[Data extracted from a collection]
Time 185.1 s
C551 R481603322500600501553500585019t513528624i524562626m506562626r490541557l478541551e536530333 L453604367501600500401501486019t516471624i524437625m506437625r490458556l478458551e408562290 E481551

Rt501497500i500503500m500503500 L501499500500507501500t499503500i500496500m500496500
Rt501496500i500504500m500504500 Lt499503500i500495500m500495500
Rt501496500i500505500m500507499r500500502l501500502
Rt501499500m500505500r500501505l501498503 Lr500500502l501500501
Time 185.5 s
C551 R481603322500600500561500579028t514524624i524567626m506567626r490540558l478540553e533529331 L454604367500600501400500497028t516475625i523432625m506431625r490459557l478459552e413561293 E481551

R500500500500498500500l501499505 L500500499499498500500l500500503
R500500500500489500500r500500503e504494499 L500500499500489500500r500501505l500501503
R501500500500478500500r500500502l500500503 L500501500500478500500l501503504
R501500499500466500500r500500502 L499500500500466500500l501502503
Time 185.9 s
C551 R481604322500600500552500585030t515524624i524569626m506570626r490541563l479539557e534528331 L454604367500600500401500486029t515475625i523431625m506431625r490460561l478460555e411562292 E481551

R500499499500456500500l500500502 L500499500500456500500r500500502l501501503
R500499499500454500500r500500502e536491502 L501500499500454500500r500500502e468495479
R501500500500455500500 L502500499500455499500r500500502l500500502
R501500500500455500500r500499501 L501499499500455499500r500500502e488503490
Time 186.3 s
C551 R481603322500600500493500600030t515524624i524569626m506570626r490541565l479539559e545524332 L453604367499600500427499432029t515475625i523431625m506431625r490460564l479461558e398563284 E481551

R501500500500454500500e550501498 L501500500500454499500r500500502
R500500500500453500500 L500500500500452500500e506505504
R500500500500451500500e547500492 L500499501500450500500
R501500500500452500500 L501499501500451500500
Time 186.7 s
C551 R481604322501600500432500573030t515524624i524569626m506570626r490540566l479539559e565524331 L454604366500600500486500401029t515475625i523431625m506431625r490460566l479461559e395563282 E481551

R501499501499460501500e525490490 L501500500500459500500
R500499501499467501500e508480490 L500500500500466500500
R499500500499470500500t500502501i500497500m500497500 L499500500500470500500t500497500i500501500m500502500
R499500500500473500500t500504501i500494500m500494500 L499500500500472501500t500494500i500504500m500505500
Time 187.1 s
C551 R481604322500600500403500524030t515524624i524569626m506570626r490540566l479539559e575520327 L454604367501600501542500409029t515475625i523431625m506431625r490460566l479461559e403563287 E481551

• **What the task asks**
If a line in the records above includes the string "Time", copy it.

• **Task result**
Time 185.1 s
Time 185.5 s
Time 185.9 s
Time 186.3 s
Time 186.7 s
Time 187.1 s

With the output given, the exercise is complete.